Im Garten des Walfängers

Beschreibung

Borkum-Spaziergang (07)

"Mami, Mami, was ist das?" ruft ein kleines Mädchen vor uns seiner Mutter zu, und deutet auf einen seltsamen Gartenzaun der aussieht wie aus alten verwitterten Baumstämmen gemacht. Auch die Mutter schaut ziemlich ratlos, bis sie eine kleine hölzerne Tafel entdeckt mit der Aufschrift "Wal-Kinnladen aus der Zeit der Grönlandsfahrten 1715-1782".

Wir haben den Alten Leuchtturm hinter uns gelassen. Schon bei den Resten des kleinen alten Friedhofs am Fuß des Turms haben wir einige solcher "Holzstücke" zwischen den Gräbern stecken gesehen, und auch vor einigen der Häuser an denen wir inzwischen vorbeigekommen sind befanden sich solche seltsame Gartenzäune oder Reste davon. Hier, gegenüber dem „Weißen Haus“ ist ein besonders gut erhaltener zu sehen.

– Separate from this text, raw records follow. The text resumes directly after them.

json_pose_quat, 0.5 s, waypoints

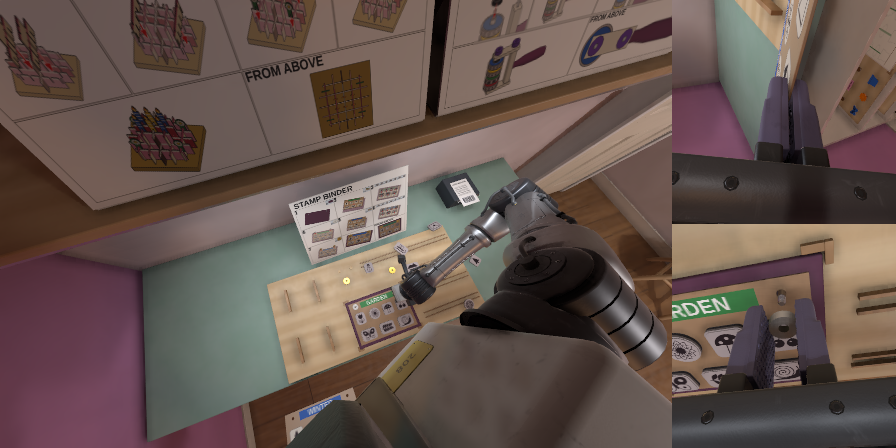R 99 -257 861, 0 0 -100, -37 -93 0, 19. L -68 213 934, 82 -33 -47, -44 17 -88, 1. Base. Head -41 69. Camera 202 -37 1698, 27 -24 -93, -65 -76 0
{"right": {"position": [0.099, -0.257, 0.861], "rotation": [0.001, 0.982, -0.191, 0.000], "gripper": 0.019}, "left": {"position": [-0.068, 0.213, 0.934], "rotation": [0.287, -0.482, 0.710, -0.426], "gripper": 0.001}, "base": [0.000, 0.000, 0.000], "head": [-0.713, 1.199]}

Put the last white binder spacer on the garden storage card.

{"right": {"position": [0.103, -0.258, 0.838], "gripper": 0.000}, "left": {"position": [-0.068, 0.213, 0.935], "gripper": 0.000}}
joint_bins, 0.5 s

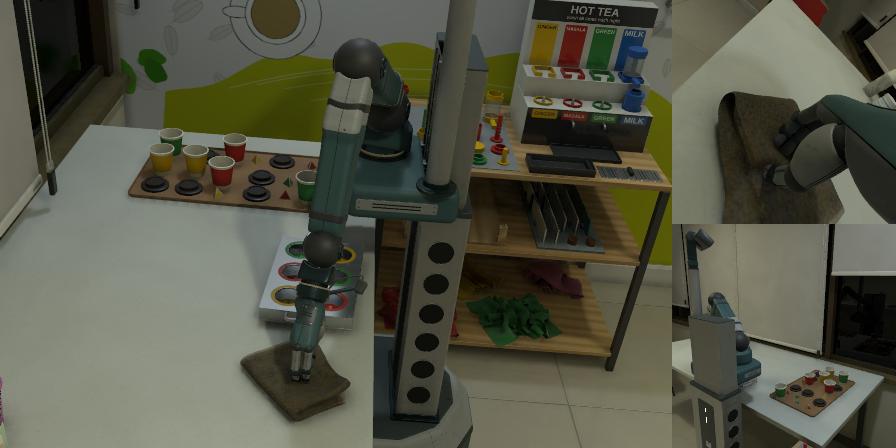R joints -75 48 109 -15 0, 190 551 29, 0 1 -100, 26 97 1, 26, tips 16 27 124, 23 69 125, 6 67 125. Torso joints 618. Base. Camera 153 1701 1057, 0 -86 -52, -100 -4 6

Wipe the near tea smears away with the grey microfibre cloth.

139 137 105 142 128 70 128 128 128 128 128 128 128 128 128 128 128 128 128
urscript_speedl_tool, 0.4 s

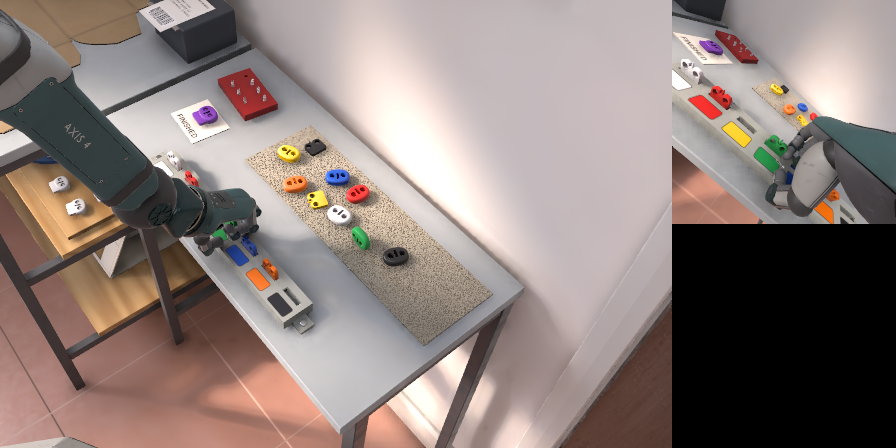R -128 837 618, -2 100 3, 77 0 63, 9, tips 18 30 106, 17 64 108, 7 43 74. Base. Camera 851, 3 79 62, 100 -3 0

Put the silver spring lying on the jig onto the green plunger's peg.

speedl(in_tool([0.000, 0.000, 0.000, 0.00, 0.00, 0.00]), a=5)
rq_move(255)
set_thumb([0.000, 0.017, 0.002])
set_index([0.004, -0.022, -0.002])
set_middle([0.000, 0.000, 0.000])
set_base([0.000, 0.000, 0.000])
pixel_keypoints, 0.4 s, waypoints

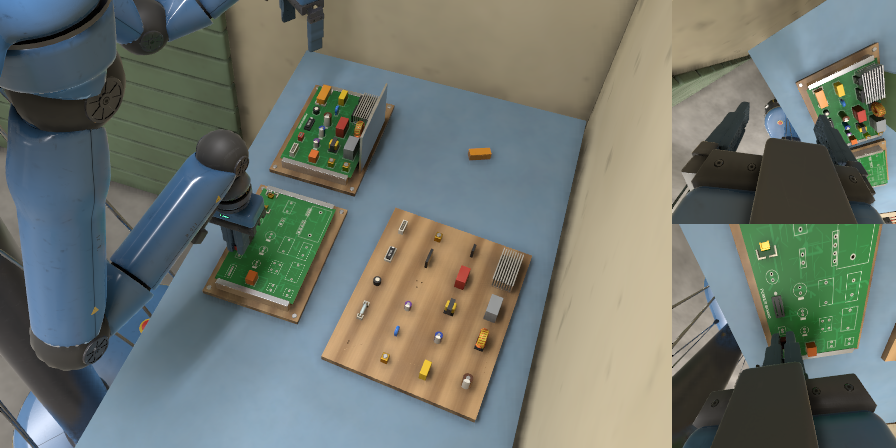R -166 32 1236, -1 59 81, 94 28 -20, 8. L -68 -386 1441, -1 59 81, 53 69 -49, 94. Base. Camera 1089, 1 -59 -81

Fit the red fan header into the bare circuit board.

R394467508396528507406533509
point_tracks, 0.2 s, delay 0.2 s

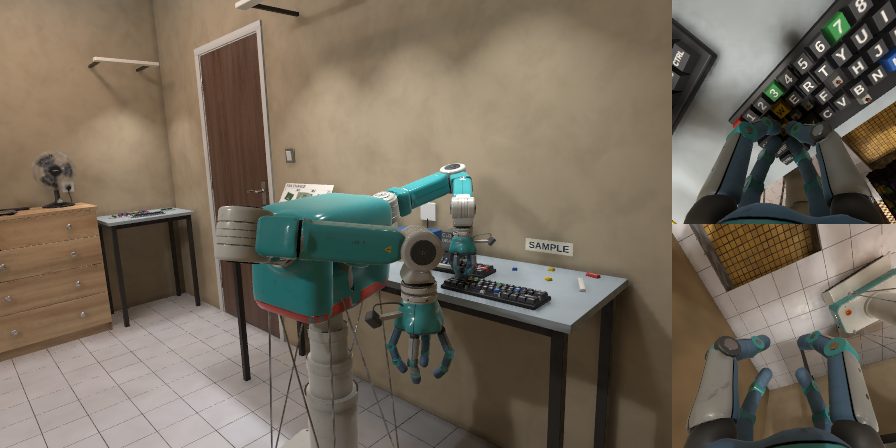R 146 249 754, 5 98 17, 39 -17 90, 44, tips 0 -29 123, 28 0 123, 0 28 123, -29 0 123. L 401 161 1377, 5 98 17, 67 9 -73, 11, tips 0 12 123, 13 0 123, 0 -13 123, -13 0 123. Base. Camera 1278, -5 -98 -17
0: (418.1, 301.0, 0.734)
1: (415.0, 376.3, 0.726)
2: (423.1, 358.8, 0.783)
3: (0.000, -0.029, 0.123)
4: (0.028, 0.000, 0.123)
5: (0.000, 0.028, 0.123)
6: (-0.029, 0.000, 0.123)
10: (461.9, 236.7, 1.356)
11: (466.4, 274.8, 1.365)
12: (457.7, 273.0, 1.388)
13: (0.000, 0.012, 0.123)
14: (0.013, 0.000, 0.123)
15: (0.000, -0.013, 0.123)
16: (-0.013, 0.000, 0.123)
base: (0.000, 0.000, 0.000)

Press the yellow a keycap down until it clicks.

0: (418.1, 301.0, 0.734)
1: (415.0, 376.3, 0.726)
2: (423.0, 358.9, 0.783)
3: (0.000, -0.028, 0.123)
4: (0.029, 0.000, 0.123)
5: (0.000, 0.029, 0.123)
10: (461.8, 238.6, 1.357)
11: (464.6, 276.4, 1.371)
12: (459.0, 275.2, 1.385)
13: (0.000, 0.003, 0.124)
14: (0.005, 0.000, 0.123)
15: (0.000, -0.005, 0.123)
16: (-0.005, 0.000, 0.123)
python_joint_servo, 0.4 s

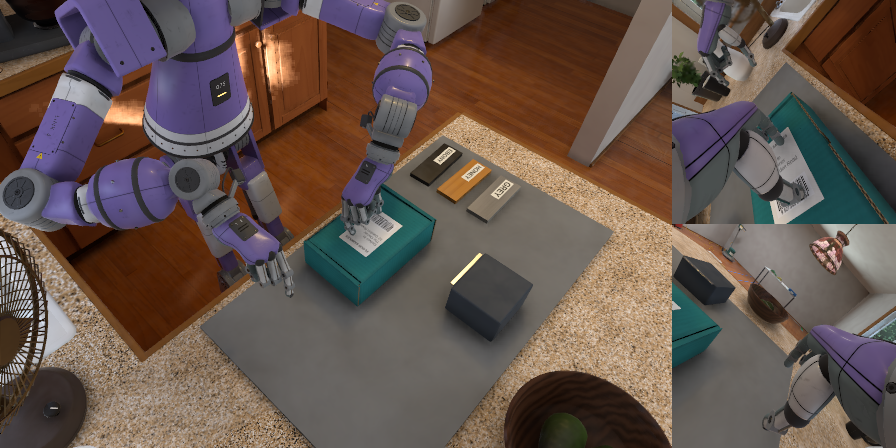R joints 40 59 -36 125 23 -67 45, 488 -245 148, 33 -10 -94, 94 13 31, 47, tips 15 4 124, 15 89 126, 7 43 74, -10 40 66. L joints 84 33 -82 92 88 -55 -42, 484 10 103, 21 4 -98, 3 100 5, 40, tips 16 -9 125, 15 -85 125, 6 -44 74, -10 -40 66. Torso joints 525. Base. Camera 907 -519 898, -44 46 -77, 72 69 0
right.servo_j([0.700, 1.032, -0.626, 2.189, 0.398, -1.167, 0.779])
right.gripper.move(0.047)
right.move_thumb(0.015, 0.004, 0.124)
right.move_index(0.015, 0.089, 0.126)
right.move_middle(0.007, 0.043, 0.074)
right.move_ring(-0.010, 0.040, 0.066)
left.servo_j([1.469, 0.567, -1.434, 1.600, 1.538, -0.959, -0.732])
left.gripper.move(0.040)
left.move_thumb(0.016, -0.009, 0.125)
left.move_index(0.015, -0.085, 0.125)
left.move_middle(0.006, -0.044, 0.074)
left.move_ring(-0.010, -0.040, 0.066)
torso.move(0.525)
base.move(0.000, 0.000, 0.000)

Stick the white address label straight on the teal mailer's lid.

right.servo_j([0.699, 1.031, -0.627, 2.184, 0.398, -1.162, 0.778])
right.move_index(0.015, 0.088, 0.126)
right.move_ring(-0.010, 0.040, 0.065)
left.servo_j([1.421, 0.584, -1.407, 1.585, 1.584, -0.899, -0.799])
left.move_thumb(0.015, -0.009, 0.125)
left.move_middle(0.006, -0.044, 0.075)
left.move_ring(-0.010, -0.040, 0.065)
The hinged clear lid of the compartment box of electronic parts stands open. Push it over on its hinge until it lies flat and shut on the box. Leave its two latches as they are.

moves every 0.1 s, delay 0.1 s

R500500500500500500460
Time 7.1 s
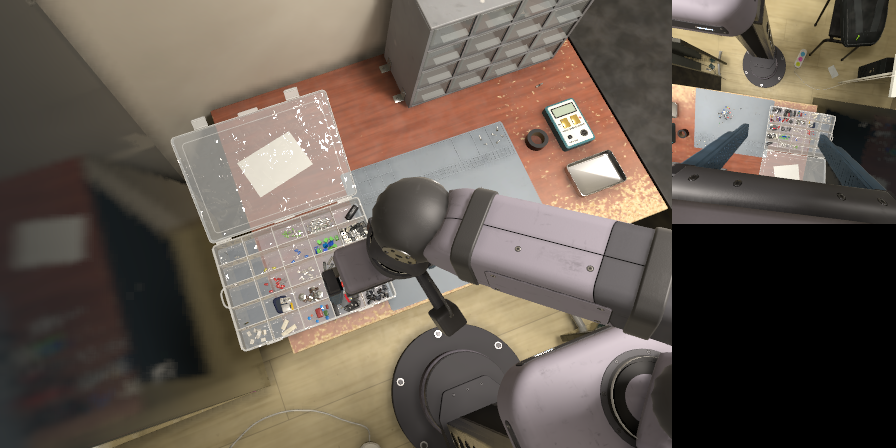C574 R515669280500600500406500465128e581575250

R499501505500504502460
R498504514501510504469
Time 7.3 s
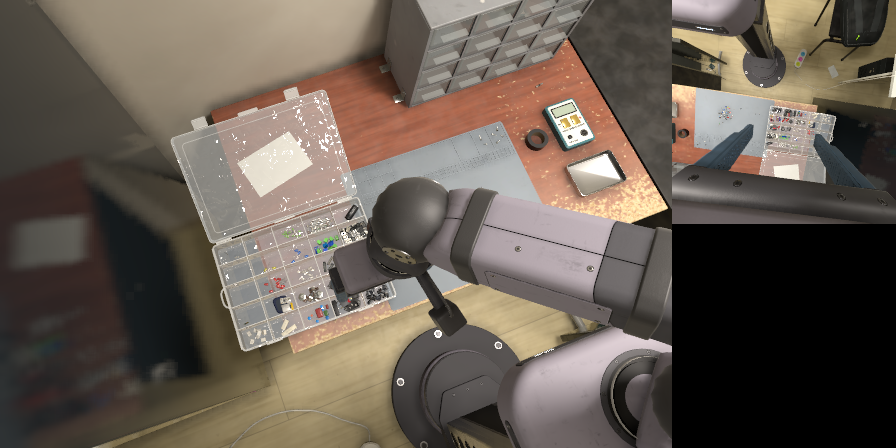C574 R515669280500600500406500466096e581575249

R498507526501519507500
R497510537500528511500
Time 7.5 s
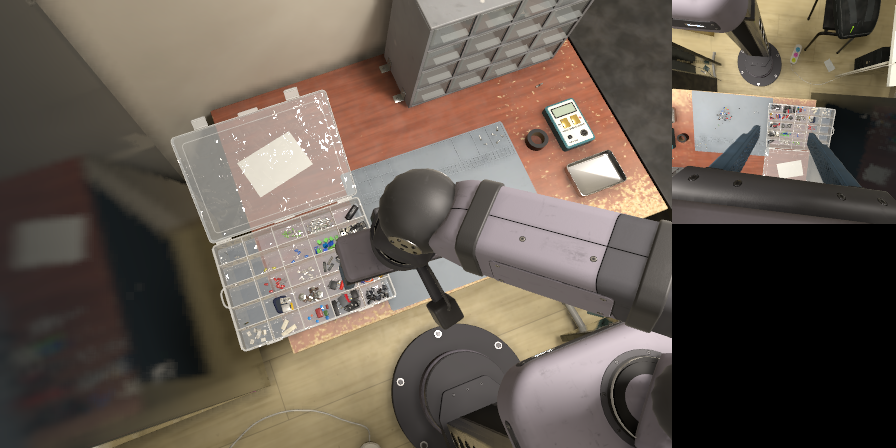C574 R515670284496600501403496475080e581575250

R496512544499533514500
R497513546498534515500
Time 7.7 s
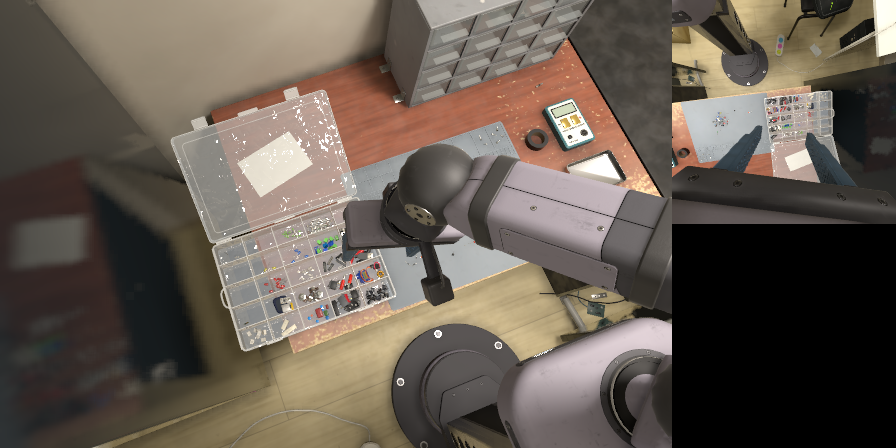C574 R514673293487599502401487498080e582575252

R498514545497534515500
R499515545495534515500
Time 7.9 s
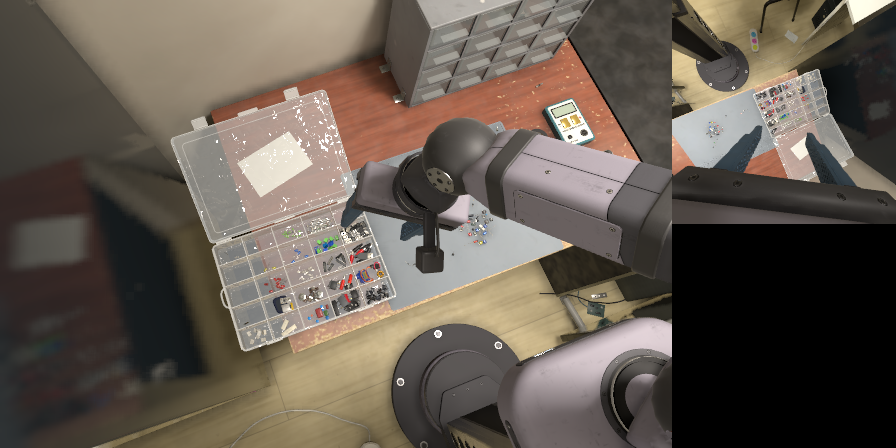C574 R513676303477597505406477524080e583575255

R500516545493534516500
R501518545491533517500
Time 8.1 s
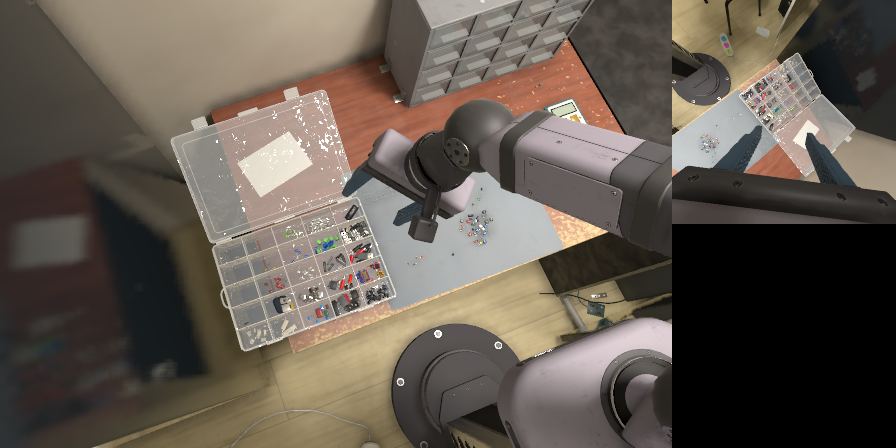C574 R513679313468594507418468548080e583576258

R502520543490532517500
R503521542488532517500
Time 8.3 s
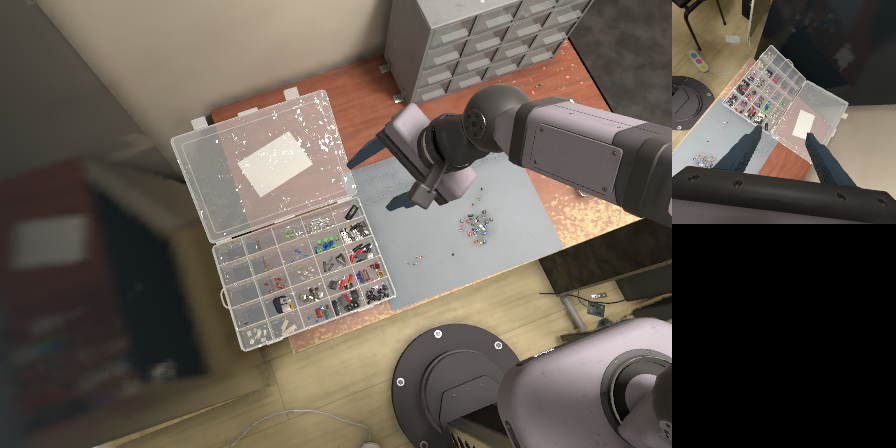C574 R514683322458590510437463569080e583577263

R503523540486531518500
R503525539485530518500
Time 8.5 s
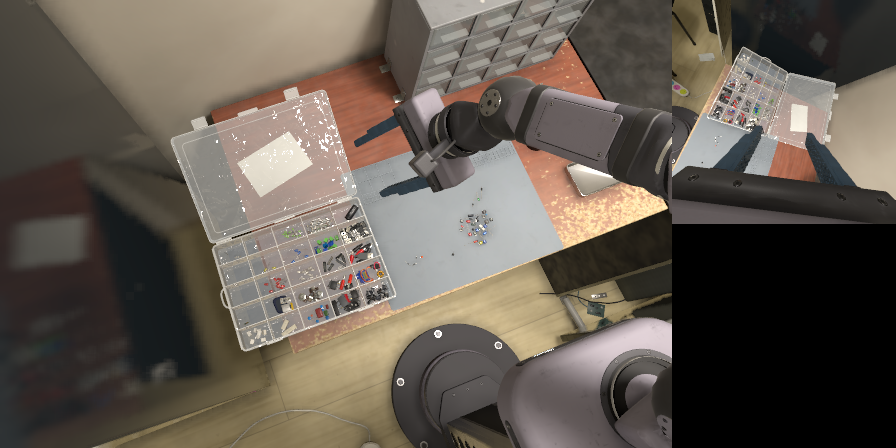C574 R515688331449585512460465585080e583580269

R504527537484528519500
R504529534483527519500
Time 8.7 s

Ein paar Insulanerkinder die von der Schule heimradeln rufen: "Das ist der Walfischzaun vom Roelof Gerritsz Meyer. Lächelnd bleibt ein älterer Mann stehen: "Den „Fisch“ überhören wir mal … Ihr wundert euch sicher, was hat Borkum mit Walen zu tun? Nach einer langen Zeit der Not brachte im 17. Jhdt. der Walfang in den arktischen Gewässern für Borkum erstmals einen gewissen Wohlstand. Walfang war damals wichtig, da der Wal zahlreiche z. T. lebenswichtige Rohstoffe lieferte. Die erlegten Tiere wurden an Ort und Stelle fast vollständig verwertet, ähnlich wie die Büffel bei den Indianern. Der Walfang war äußerst gefährlich, die Menschen standen den riesigen Tieren bei oft rauhem Seegang in kleinen Booten nur mit einfachen Handharpunen gegenüber. Die Borkumer schienen ein besonderes Talent dafür zu haben - fast alle männlichen Mitglieder der Familien fuhren mit auf Walfang, stellten Schiffsjungen, Harpuniere, und auch zahlreiche erfolgreiche "Commandeure" (Kapitäne) auf den meist holländischen Schiffen, wie auch unser Roelof Gerritsz Meyer hier."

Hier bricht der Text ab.